Concise Electronics for Geeks > 자유게시판

Just as importantly, it achieves much better regulation over a wide range of possible loads. The problem with this is that all real-world loads will develop some voltage across them in normal operation; this raises the emitter or source voltage accordingly - perhaps close to, or even above, the driving base / gate voltage. This negative voltage will prevent that MOSFET from turning on until the charge is dissipated through the voltage divider (which takes time proportional to the capacitances and resistances involved) - and the gate is positive enough again. The behavior of the first circuit - known as a half-wave rectifier - should be fairly clear: the diode conducts, and therefore creates a voltage across the resistor (a dummy load), only if the first input is more positive than the other; in this circuit, diode breakdown voltage is selected high enough not to interfere with this process. First, we need to find an equivalent resistor that, when placed across the terminals of our 9V battery, would conduct just 20 mA. 5RC, the capacitor will be more than 99% charged, with almost no current flowing - and a voltage equivalent to that of the power source will be present across its terminals.
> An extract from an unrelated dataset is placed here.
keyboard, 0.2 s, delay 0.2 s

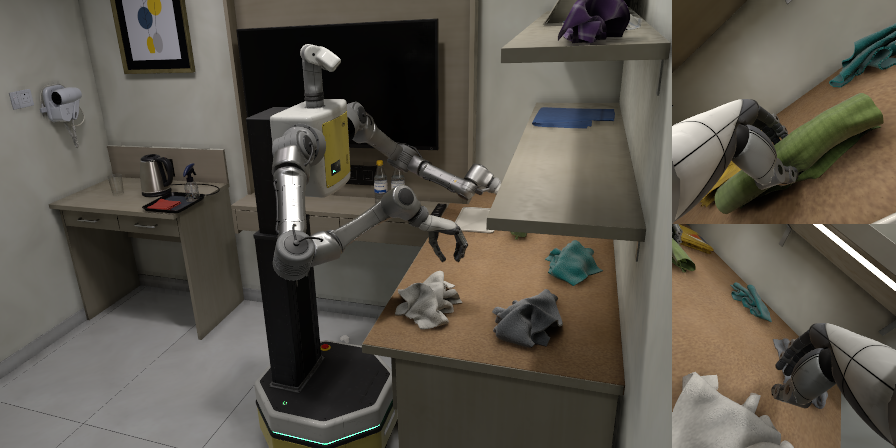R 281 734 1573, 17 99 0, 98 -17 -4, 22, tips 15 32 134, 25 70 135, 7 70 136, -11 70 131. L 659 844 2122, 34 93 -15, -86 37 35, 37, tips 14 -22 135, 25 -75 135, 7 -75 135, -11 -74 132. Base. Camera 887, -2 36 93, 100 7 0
An unexpected low-pass filter distortion seen in a digital signal is usually indicative of excessive capacitance of the signal path, perhaps because the connection is too long, or runs too close to others; while a high-pass pattern may indicate a broken trace or cut wire, forming an unwelcome capacitor in series with the source of the signal. Low-pass and high-pass filters can be cascaded to form band-pass or band-stop filters; identical filters can also be stacked to achieve a steeper response curve (n-th order filters, with gn frequency transmission function). C product, and therefore, what are electric cables the same frequency response. Because gates are not expected to directly drive significant loads (several milliamps is usually the limit), CMOS transistors are selected so that their resistances and voltage response characteristics eliminate the risk of short-circuit damage when input voltage is somewhere between ground and Vcc; that said, output voltage levels and other gate characteristics are guaranteed to be sane only within certain specific ranges of "0" and "1" inputs.

At this point, the left transistor will turn on, and create a negative voltage on the gate of the other MOSFET, turning it off for a while. The MOSFET transistor shown in column A generally does not require a resistor, at least at low signal frequencies, because it does not allow any appreciably long-lived current to flow through the gate (at very high frequencies, the small but non-zero gate-source capacitance becomes a factor, though). For example, AND gates may be employed to make sure that the input or output stage is active only when the clock signal is high; modified flip-flops may be used to detect clock signal state transitions and initiate actions on rising or falling edges; and binary counters may be used to ensure that a particular number of clock cycles passes between any two operations, or to select the appropriate part of a circuit to use when executing a sequence of calculations. Diodes are also commonly used to build constant-current sources, such as this circuit: this arrangement will admit only as much current as needed to create a particular voltage across the constant "sense" resistor, R2, regardless of the potentially variable voltage drop seen across the connected load.

The previously discussed modifications of the voltage follower circuit - to allow adjustable voltage amplification and push-pull operation - are just as applicable to this regulator. In many cases, this is not a big deal - the capacitor and the resistors can be selected with the interesting range of frequencies in mind; but fundamentally, the follower is no longer maintaining direct relationship between input and output voltages - and merely between their rates of change. Relying on this intrinsic gain is usually not a good idea for production-grade circuits, as the parameter can change significantly at a whim - but by looking at its general order of magnitude, you can see what input impedance would be appropriate. Transistor drivers: one of the most rudimentary classes of integrated circuits, these chips consists of a modest number of individual transistors, often with protective resistors and diodes, to be used as line drivers (i.e., impedance converters). The ability to spot these waveforms is actually extremely useful when debugging digital circuits, where square wave signals are used extensively.